The outstanding dishes, besides the crabs and noodles, included the sate. The well-seasoned shrimp, beef and chicken grilled on sticks (my kids call them shrimp, beef and chicken popsicles) were served with one of the best sate sauces I've ever had. It was thick and shiny, as if the peanut butter had been whipped, and the heat level was just short of perverse.

The homemade Muslim-style flat roti bread was soft and well browned, and tasted like a very moist flour tortilla. It's excellent eaten with the brick-red curry, which is served in a small bowl on the side. Long cooked eggplant is presented in diagonal slices that melt in your mouth.

I probably wouldn't order the sweet and hot tamarind shrimp again. The combination of sweet tamarind paste and hot chile peppers was a little too extreme for me. A beef curry wasn't very good either; the meat was just too tough. And in the take-it-or-leave-it category, there was a curious fruit salad covered with peanut chunks called rojak. I can't tell you what the fruits were, as they were entirely obscured by the crushed nuts.

But the specifics of how each dish at Malaysia Restaurant appeals to my particular taste wasn't the main topic of conversation. I was more intrigued by the larger question of how this astonishing array of Asian ingredients and cooking styles ended up on the same table.

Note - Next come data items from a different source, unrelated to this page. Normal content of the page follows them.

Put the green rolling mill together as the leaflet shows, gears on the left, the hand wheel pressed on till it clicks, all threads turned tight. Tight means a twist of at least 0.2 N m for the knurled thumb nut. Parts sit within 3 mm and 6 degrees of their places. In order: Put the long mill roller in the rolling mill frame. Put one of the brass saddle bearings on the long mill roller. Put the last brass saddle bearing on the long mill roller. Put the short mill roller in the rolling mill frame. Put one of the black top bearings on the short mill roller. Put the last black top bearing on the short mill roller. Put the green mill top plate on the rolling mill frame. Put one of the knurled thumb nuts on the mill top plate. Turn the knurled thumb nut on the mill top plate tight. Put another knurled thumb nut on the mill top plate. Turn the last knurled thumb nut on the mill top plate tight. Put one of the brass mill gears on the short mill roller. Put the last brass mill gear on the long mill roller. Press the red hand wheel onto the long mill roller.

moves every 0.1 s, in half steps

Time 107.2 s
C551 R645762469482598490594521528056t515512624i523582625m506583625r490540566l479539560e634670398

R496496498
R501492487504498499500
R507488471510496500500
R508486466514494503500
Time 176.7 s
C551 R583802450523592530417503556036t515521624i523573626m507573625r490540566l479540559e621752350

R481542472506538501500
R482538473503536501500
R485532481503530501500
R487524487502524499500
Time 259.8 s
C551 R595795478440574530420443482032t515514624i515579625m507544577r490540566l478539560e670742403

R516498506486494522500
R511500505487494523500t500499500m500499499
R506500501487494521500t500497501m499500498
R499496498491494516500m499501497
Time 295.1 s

"Malaysian food is the original fusion cuisine," Daniel told me. And a brief history of the place explained why. Malaysia lies along the Strait of Malacca. This narrow passage is the nautical crossroads of the Asian world, connecting the Bay of Bengal and the Indian subcontinent with the South China Sea and the Far East. The strategic land has been colonized by the Dutch, the Portuguese and the British, as well as countless invaders, visitors and colonizers before them. And every new ethnicity brought along something to eat.